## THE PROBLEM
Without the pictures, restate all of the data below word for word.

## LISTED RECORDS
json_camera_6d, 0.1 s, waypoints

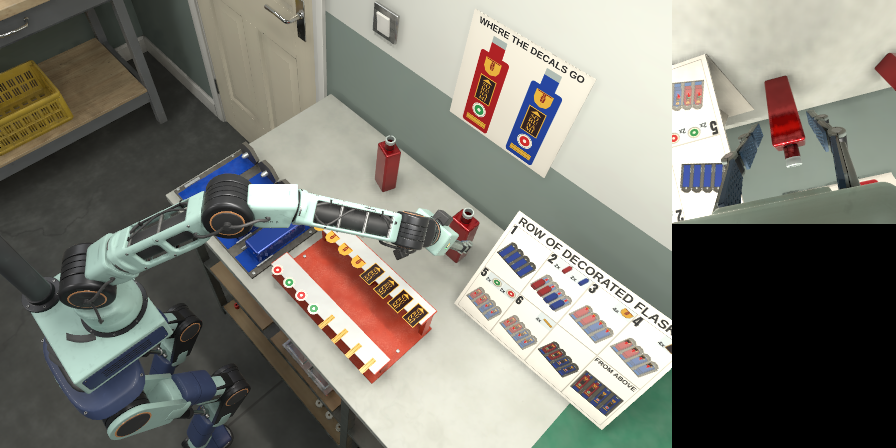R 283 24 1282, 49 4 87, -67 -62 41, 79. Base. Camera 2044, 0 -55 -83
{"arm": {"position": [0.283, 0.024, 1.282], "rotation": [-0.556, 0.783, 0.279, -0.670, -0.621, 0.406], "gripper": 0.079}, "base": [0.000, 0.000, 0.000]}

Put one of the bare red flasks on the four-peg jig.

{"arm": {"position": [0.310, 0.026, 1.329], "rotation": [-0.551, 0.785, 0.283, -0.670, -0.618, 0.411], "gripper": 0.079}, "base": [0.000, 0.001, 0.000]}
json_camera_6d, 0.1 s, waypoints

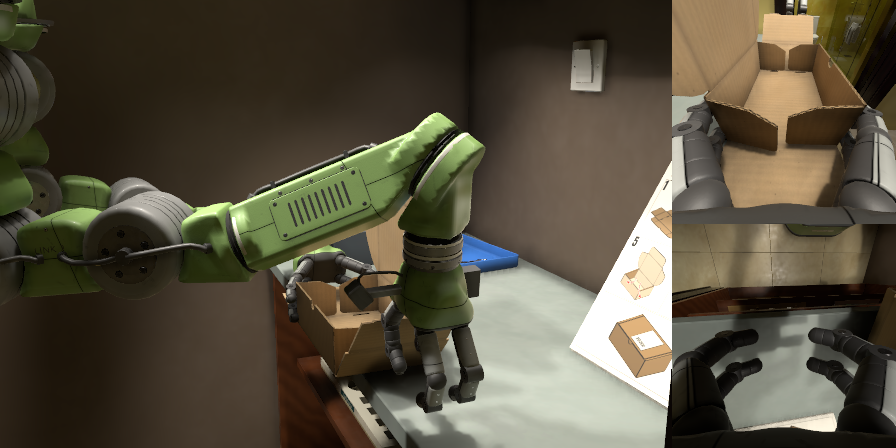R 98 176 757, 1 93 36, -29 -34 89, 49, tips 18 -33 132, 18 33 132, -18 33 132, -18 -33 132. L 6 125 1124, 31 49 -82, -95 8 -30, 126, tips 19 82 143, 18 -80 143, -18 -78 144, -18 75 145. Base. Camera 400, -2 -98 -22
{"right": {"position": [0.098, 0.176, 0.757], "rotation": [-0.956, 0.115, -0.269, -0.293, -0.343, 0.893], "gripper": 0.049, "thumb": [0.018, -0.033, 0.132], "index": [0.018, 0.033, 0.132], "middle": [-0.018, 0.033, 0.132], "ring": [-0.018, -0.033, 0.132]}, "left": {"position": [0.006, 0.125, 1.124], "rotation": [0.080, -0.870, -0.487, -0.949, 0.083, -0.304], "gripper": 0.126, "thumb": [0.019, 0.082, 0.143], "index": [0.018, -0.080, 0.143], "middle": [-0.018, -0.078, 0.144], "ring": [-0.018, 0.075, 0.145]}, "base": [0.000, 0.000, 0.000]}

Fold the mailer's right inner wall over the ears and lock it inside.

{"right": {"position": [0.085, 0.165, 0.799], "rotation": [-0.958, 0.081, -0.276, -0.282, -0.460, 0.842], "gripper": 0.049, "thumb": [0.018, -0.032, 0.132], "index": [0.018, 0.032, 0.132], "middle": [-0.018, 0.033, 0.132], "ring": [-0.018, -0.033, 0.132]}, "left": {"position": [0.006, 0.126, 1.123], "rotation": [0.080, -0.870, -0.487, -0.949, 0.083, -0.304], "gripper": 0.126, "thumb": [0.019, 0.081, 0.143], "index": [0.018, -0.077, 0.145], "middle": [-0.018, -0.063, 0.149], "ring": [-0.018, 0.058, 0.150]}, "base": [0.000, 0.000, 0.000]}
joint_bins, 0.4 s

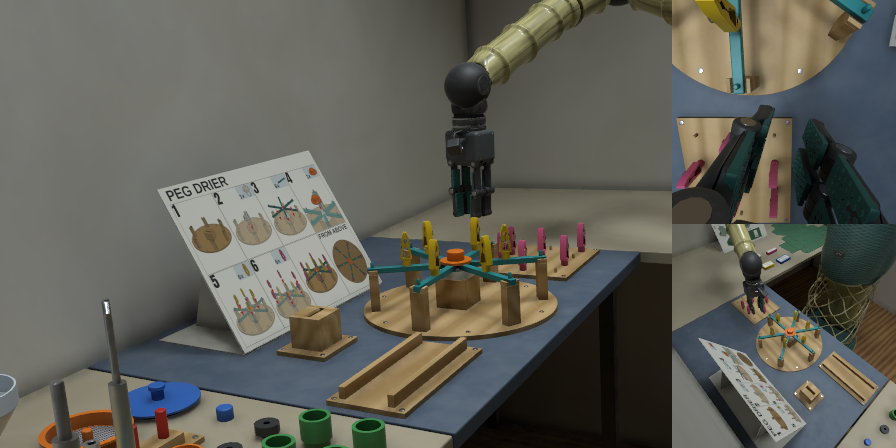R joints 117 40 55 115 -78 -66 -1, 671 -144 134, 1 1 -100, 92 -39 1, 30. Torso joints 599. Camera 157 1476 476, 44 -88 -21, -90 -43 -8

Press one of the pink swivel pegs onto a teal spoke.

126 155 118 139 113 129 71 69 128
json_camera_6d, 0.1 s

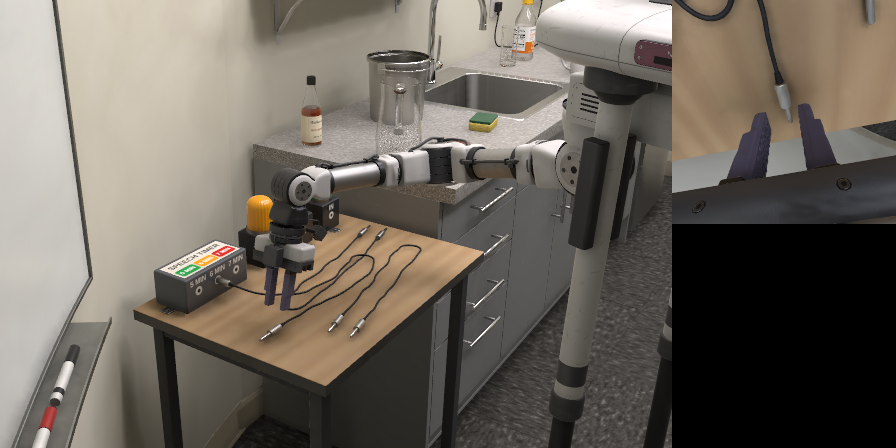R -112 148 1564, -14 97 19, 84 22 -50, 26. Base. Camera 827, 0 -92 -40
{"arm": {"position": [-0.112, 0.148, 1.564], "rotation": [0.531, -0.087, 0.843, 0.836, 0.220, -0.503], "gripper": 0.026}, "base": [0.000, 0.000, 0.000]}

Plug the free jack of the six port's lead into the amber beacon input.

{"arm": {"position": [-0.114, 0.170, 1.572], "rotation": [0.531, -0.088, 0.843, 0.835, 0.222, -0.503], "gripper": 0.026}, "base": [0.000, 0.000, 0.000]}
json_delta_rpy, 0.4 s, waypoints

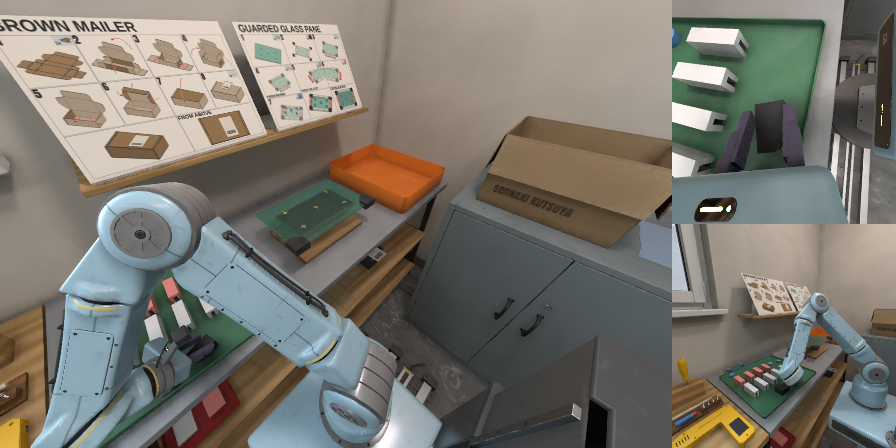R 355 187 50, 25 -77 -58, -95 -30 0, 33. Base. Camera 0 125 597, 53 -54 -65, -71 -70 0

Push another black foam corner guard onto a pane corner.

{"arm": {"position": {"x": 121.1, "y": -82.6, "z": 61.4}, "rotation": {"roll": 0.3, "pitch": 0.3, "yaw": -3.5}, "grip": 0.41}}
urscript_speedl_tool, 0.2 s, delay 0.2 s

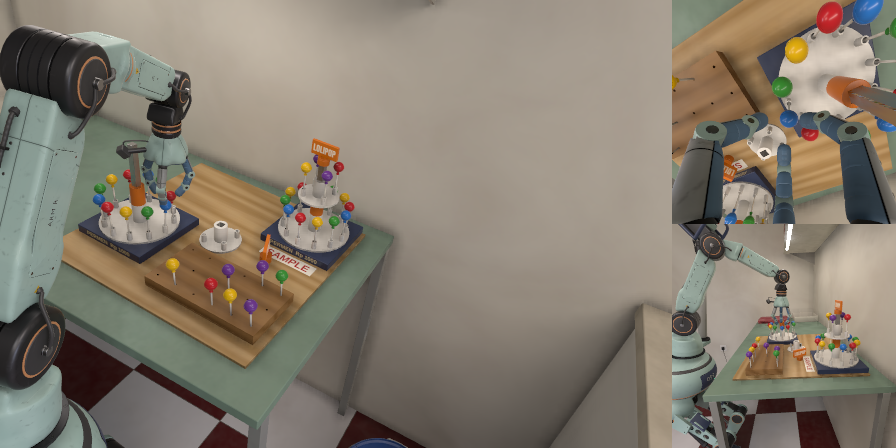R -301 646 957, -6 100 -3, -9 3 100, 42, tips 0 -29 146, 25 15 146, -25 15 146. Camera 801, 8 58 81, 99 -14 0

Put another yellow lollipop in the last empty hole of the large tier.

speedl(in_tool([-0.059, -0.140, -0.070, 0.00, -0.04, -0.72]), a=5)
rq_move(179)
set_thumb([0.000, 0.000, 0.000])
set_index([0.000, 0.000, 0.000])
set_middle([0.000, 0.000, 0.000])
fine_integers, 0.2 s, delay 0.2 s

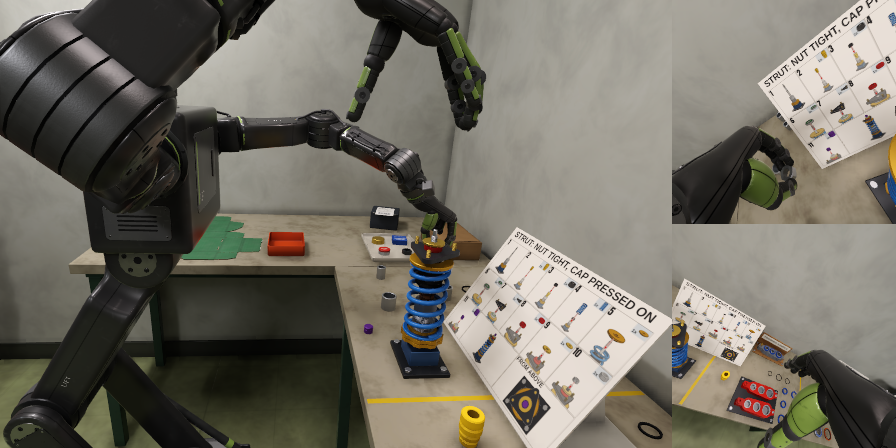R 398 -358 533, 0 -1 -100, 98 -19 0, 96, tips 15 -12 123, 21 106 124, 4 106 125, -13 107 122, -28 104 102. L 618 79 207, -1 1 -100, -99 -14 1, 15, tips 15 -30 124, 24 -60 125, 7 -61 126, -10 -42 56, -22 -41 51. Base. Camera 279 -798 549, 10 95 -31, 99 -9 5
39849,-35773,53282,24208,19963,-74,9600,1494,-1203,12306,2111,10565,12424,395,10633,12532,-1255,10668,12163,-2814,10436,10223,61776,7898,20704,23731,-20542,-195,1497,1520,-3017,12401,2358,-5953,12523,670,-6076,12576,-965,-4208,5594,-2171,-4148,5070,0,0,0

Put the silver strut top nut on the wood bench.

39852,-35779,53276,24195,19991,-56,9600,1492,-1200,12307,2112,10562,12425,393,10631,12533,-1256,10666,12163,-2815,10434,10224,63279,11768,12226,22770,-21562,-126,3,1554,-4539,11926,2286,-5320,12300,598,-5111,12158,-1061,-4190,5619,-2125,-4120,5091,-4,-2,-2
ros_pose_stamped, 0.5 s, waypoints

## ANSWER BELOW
json_camera_6d, 0.1 s, waypoints

R 283 24 1282, 49 4 87, -67 -62 41, 79. Base. Camera 2044, 0 -55 -83
{"arm": {"position": [0.283, 0.024, 1.282], "rotation": [-0.556, 0.783, 0.279, -0.670, -0.621, 0.406], "gripper": 0.079}, "base": [0.000, 0.000, 0.000]}

Put one of the bare red flasks on the four-peg jig.

{"arm": {"position": [0.310, 0.026, 1.329], "rotation": [-0.551, 0.785, 0.283, -0.670, -0.618, 0.411], "gripper": 0.079}, "base": [0.000, 0.001, 0.000]}
json_camera_6d, 0.1 s, waypoints

R 98 176 757, 1 93 36, -29 -34 89, 49, tips 18 -33 132, 18 33 132, -18 33 132, -18 -33 132. L 6 125 1124, 31 49 -82, -95 8 -30, 126, tips 19 82 143, 18 -80 143, -18 -78 144, -18 75 145. Base. Camera 400, -2 -98 -22
{"right": {"position": [0.098, 0.176, 0.757], "rotation": [-0.956, 0.115, -0.269, -0.293, -0.343, 0.893], "gripper": 0.049, "thumb": [0.018, -0.033, 0.132], "index": [0.018, 0.033, 0.132], "middle": [-0.018, 0.033, 0.132], "ring": [-0.018, -0.033, 0.132]}, "left": {"position": [0.006, 0.125, 1.124], "rotation": [0.080, -0.870, -0.487, -0.949, 0.083, -0.304], "gripper": 0.126, "thumb": [0.019, 0.082, 0.143], "index": [0.018, -0.080, 0.143], "middle": [-0.018, -0.078, 0.144], "ring": [-0.018, 0.075, 0.145]}, "base": [0.000, 0.000, 0.000]}

Fold the mailer's right inner wall over the ears and lock it inside.

{"right": {"position": [0.085, 0.165, 0.799], "rotation": [-0.958, 0.081, -0.276, -0.282, -0.460, 0.842], "gripper": 0.049, "thumb": [0.018, -0.032, 0.132], "index": [0.018, 0.032, 0.132], "middle": [-0.018, 0.033, 0.132], "ring": [-0.018, -0.033, 0.132]}, "left": {"position": [0.006, 0.126, 1.123], "rotation": [0.080, -0.870, -0.487, -0.949, 0.083, -0.304], "gripper": 0.126, "thumb": [0.019, 0.081, 0.143], "index": [0.018, -0.077, 0.145], "middle": [-0.018, -0.063, 0.149], "ring": [-0.018, 0.058, 0.150]}, "base": [0.000, 0.000, 0.000]}
joint_bins, 0.4 s

R joints 117 40 55 115 -78 -66 -1, 671 -144 134, 1 1 -100, 92 -39 1, 30. Torso joints 599. Camera 157 1476 476, 44 -88 -21, -90 -43 -8

Press one of the pink swivel pegs onto a teal spoke.

126 155 118 139 113 129 71 69 128
json_camera_6d, 0.1 s

R -112 148 1564, -14 97 19, 84 22 -50, 26. Base. Camera 827, 0 -92 -40
{"arm": {"position": [-0.112, 0.148, 1.564], "rotation": [0.531, -0.087, 0.843, 0.836, 0.220, -0.503], "gripper": 0.026}, "base": [0.000, 0.000, 0.000]}

Plug the free jack of the six port's lead into the amber beacon input.

{"arm": {"position": [-0.114, 0.170, 1.572], "rotation": [0.531, -0.088, 0.843, 0.835, 0.222, -0.503], "gripper": 0.026}, "base": [0.000, 0.000, 0.000]}
json_delta_rpy, 0.4 s, waypoints

R 355 187 50, 25 -77 -58, -95 -30 0, 33. Base. Camera 0 125 597, 53 -54 -65, -71 -70 0

Push another black foam corner guard onto a pane corner.

{"arm": {"position": {"x": 121.1, "y": -82.6, "z": 61.4}, "rotation": {"roll": 0.3, "pitch": 0.3, "yaw": -3.5}, "grip": 0.41}}
urscript_speedl_tool, 0.2 s, delay 0.2 s

R -301 646 957, -6 100 -3, -9 3 100, 42, tips 0 -29 146, 25 15 146, -25 15 146. Camera 801, 8 58 81, 99 -14 0

Put another yellow lollipop in the last empty hole of the large tier.

speedl(in_tool([-0.059, -0.140, -0.070, 0.00, -0.04, -0.72]), a=5)
rq_move(179)
set_thumb([0.000, 0.000, 0.000])
set_index([0.000, 0.000, 0.000])
set_middle([0.000, 0.000, 0.000])
fine_integers, 0.2 s, delay 0.2 s

R 398 -358 533, 0 -1 -100, 98 -19 0, 96, tips 15 -12 123, 21 106 124, 4 106 125, -13 107 122, -28 104 102. L 618 79 207, -1 1 -100, -99 -14 1, 15, tips 15 -30 124, 24 -60 125, 7 -61 126, -10 -42 56, -22 -41 51. Base. Camera 279 -798 549, 10 95 -31, 99 -9 5
39849,-35773,53282,24208,19963,-74,9600,1494,-1203,12306,2111,10565,12424,395,10633,12532,-1255,10668,12163,-2814,10436,10223,61776,7898,20704,23731,-20542,-195,1497,1520,-3017,12401,2358,-5953,12523,670,-6076,12576,-965,-4208,5594,-2171,-4148,5070,0,0,0

Put the silver strut top nut on the wood bench.

39852,-35779,53276,24195,19991,-56,9600,1492,-1200,12307,2112,10562,12425,393,10631,12533,-1256,10666,12163,-2815,10434,10224,63279,11768,12226,22770,-21562,-126,3,1554,-4539,11926,2286,-5320,12300,598,-5111,12158,-1061,-4190,5619,-2125,-4120,5091,-4,-2,-2
ros_pose_stamped, 0.5 s, waypoints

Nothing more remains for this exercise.